Note: the below was written and left in a draft state nearly six months ago. It’s probably a better idea to delete it and write something from scratch. Instead, I’m just going to post it. It’s a little background on my prior windows automated installation experience. Also this entirely about XP/2003.
This project is indirectly related to both learning PowerShell and the arcade cab project. Eventually the pages will be linked and connected together in a much more obvious way (still working on content right now).
Around 2008 I found this really fantastic site – not sure if it’s still there – demonstrating how to auto-install Windows XP. And I did indeed get pretty advanced. In fact at one point I had this elaborate system with Windows XP MCE that would install the OS with SP2 then install SP3 since SP3 could not be integrated into MCE for some reason.

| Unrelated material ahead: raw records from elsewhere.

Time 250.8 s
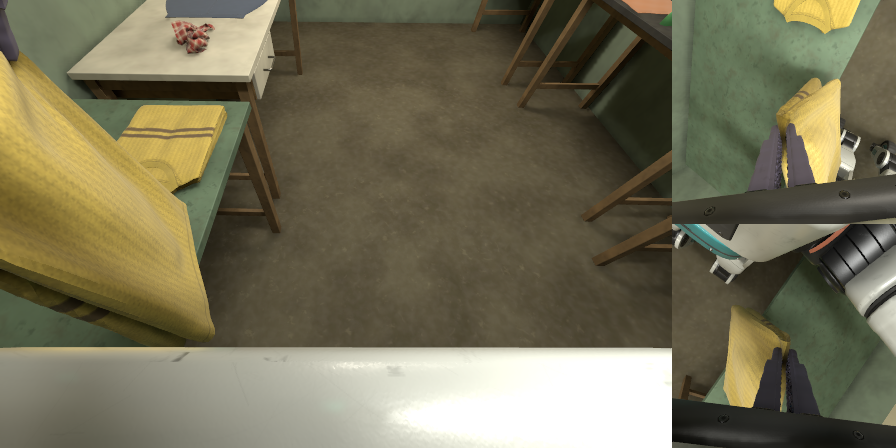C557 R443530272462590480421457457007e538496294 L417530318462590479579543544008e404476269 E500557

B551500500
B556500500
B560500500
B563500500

Once I had my elaborate XP auto-install system worked out I naturally moved on to integrating everything that would normally come after the OS like drivers and windows updates. I even found a CLI program that changed the host name for me which it did at a particular stage of the installation before a required installation reboot.
My eventual goal was to create a program of some kind that that would allow me to check off the programs I wanted to install and would then copy the installers of those programs over along with a small database made of an XML file or whatever keep track of CLI unattended installs. Then a program during install would read that configuration file and know which applications to install (sort of like a package manager). Or something like that. I was learning a lot and having a blast.
Well I never made the GUI program with the XML config file. I did get pretty far on that though. Even had a batch file that would gather environment variables during install, store them in a text file then read that text file back after the reboot creating all the environment variables I needed.
I could go into even more detail. Like using Windows Server 2003 as a “workstation” – that didn’t last long – creating OEM-friendly installer discs using the i386 folder some OEMs leave on the C: drive. I don’t think I have seen that OEM i386 trick documented literally anyplace. It probably is. I just never saw it. But that is kind of outside the scope of what this post is really about.
I should mention I tested this all through creating custom XP ISOs and using virtual machines through VirtualBox. That’s like a whole other thing.
I mention this because XP isn’t really useful any more and despite several false starts I never learned the equivalent skills with Windows 7 and later.
I would therefore like to start learning how to create unattended installs of both Windows 7 and Windows 10. And probably Hyper-V server of some version or another (as I write this I’m impatiently waiting for the ISO release of Hyper-V Server 2019).
The thing that really pushed me over the top on wanting to do this finally was that arcade cab project: having still not decided what PC device I wanted to use as the base of it I kept buying new devices, most of them really low end/really cheap Atom-based devices with non-upgradable storage and RAM.
The problem though is the storage is only 32 gigabytes, which should be enough for Windows 10. The problem is these device come with Windows 10 Home, which auto-upgrades to the latest build every 6 months or so like it or not with no recourse or delays.
I also would want to squeeze every drop of performance out this low end hardware so I would want to disable services and optimize performance from the word go.
Which wouldn’t be an issue except I wanted to put some steam games on this cab and Steam is going to want to connect to the internet at some point. And once that new edition of Windows starts downloading it’s just going to saturate both the download bandwidth and the storage device write bandwidth until it’s down. The hilarious thing is sometimes it finally finishes downloading then it pops up a notice it can’t install because there isn’t enough storage or for some other reason. Not before taking hours to download and prepare to install the new build of windows 10. Afterwards. And this notification isn’t accompanied by “would you like to delete the install files?” either. It just stays there forever taking up storage space.
The other issue is that these cheap Chinese devices seem to have proprietary device drivers for minor things like the WiFi card. Ya. The only network device can’t be re-installed if you re-install windows. That’s not important, right? Using a network? Easiest way to get files and other drivers on to a device besides sneaker net? It’s a minor thing.
So I may have to buy an MSDN subscription (I’ve done this before) hoping it comes with a lot of Windows 10 Pro keys. I would hope for 10 Enterprise as well but I’m not holding my breath (as far as I can tell it does actually).
The only thing I have really done with this so far is create a set a applications I would want to include on my Windows installs. Well some but not all. My idea was create a file system on my 256gig thumb drive and then bring that with me so I could work on it at multiple locations. I haven’t started working on it yet but I’ve tried to maintain my file system. I use robocopy to synchronize my file system from the thumb drive to the various different PCs I use.
One thing I need to add to that is a list of various runtimes that games require so the games don’t have to download/install anything. That’s the theory anyway.